Read More: The World’s Oceans Are in Trouble. And So Are Humans, Warns U.N. Report

Over-fishing crisis

If cell-based seafood takes off, it will be good news for the world’s oceans. More than 30% of stocks are now being fished at biologically unsustainable levels, according to the Food and Agriculture Organization of the United Nations (FAO). Massive quantities of unwanted fish and other creatures like sea turtles and dolphins are accidentally captured while fishing for species meant for human consumption.

Fish maw has had especially devastating ripple effects. The swim bladder of the totoaba fish, native to Mexico, is especially prized; it’s sometimes referred to as the “cocaine of the sea” for its astronomical prices. Totoaba fishing was banned in 1975, but illegal gillnets are still common. They also ensnare vaquitas, the world’s smallest porpoise. Now, it’s estimated that there are only nine vaquitas left in the world.

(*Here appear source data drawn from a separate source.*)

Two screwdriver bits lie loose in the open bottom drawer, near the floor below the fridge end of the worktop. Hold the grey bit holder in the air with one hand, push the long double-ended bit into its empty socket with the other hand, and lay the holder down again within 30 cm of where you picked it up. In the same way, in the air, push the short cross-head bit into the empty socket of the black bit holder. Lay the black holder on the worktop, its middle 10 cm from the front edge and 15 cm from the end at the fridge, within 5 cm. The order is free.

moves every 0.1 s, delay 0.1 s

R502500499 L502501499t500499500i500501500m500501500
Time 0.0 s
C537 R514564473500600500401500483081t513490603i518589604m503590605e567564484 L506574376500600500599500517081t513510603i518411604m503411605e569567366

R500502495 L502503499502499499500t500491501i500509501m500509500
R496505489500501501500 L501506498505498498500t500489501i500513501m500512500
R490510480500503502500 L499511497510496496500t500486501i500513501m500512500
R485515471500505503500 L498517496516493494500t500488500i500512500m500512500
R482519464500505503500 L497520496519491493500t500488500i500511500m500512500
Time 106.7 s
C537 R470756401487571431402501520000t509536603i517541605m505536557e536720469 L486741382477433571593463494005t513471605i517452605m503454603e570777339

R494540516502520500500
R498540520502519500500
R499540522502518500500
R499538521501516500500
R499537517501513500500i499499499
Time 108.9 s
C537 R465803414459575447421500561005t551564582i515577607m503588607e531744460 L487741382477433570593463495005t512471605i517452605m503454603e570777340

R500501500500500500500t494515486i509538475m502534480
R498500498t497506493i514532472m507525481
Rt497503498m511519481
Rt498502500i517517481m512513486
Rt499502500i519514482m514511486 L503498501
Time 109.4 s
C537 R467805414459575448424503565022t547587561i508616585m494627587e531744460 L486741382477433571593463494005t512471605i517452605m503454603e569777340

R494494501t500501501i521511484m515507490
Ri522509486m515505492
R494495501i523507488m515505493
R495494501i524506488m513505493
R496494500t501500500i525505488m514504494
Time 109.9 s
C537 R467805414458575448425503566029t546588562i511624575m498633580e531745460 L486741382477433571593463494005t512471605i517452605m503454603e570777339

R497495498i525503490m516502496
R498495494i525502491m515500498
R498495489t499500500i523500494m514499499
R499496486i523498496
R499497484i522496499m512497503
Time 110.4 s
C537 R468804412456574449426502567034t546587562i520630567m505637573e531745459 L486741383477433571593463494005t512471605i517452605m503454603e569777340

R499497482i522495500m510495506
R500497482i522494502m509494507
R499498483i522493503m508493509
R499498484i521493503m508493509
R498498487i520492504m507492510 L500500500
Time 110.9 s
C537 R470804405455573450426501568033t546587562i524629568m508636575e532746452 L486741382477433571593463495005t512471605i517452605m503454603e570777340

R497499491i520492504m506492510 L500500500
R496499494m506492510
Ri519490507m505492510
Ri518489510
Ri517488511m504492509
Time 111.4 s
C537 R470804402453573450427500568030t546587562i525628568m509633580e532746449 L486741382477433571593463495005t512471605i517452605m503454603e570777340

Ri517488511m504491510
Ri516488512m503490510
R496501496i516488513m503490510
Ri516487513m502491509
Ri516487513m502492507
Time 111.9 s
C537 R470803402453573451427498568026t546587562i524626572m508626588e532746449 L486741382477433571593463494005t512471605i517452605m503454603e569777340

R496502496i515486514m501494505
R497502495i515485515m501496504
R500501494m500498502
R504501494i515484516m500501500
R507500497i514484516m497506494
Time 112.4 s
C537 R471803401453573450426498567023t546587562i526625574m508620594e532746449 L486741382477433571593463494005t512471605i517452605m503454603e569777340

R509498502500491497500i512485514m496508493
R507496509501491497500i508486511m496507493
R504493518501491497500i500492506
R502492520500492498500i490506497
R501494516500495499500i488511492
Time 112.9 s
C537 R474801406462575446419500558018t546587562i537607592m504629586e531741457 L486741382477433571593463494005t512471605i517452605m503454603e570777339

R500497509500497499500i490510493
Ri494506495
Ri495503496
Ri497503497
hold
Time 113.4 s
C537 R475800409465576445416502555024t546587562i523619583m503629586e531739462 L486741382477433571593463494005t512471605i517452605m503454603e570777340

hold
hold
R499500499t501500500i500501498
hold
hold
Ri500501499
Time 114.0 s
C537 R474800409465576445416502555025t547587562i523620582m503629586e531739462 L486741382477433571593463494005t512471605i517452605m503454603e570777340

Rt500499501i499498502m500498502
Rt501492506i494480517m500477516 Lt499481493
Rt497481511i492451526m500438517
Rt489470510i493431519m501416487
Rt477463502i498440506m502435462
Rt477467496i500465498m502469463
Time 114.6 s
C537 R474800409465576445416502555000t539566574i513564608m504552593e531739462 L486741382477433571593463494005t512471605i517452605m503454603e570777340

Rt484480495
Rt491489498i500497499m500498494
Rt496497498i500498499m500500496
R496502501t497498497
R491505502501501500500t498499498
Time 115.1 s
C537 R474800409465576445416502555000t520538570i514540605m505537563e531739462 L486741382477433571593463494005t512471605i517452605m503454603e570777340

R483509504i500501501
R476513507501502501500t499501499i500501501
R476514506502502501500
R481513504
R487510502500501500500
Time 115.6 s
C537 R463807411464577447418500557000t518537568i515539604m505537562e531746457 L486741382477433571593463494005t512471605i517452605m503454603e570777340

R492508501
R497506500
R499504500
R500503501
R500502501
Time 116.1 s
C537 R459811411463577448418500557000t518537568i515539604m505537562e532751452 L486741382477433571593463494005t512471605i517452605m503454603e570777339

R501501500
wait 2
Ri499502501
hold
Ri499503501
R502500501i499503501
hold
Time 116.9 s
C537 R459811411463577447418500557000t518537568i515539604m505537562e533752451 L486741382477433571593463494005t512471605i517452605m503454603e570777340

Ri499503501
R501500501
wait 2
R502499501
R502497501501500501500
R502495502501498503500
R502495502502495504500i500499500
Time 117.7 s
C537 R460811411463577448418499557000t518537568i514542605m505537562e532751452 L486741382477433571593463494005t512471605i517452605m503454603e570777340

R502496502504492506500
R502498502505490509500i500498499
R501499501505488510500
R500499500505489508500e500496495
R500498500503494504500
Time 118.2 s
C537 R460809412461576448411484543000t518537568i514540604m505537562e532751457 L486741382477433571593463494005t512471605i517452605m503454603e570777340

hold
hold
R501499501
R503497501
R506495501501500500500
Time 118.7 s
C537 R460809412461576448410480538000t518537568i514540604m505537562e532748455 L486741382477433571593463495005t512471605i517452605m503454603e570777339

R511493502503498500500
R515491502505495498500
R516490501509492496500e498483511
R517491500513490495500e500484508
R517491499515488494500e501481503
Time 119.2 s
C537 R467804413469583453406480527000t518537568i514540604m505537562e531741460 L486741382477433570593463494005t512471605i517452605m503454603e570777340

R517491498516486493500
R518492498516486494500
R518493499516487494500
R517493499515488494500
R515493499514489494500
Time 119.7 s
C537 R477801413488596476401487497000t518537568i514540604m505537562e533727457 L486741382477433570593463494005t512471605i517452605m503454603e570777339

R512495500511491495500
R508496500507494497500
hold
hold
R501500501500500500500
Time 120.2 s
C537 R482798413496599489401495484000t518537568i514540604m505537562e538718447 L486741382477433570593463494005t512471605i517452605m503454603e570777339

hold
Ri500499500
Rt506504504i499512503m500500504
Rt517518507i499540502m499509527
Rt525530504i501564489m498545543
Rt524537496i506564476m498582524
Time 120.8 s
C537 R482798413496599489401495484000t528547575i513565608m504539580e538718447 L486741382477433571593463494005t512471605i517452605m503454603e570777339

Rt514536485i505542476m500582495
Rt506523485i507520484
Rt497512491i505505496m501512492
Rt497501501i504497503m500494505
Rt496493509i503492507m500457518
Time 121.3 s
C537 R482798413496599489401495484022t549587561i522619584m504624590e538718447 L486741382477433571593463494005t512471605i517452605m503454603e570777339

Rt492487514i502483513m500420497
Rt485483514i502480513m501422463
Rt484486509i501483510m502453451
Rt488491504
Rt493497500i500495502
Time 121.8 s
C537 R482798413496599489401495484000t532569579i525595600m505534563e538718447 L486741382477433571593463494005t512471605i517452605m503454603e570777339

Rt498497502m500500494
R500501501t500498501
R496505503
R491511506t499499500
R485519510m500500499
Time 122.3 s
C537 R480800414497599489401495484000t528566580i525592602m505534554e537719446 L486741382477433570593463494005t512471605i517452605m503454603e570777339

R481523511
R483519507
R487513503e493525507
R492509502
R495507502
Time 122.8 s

Avant Meats’ innovation could help relieve the pressure that growing demand for rare delicacies has put on ocean habitats all over the world. Texture aside, I’m excited to see cell-based meats getting closer to becoming a reality.

Avant Meats’ concept will be put to the test very soon. At a time when most companies are still working to bring their products to consumers, Avant Meats plans to sell its first products to the public sometime next year. The company is also working on a fish-based ingredient to be used in skincare products, and it plans to branch out into other meat, including sea cucumber, soon.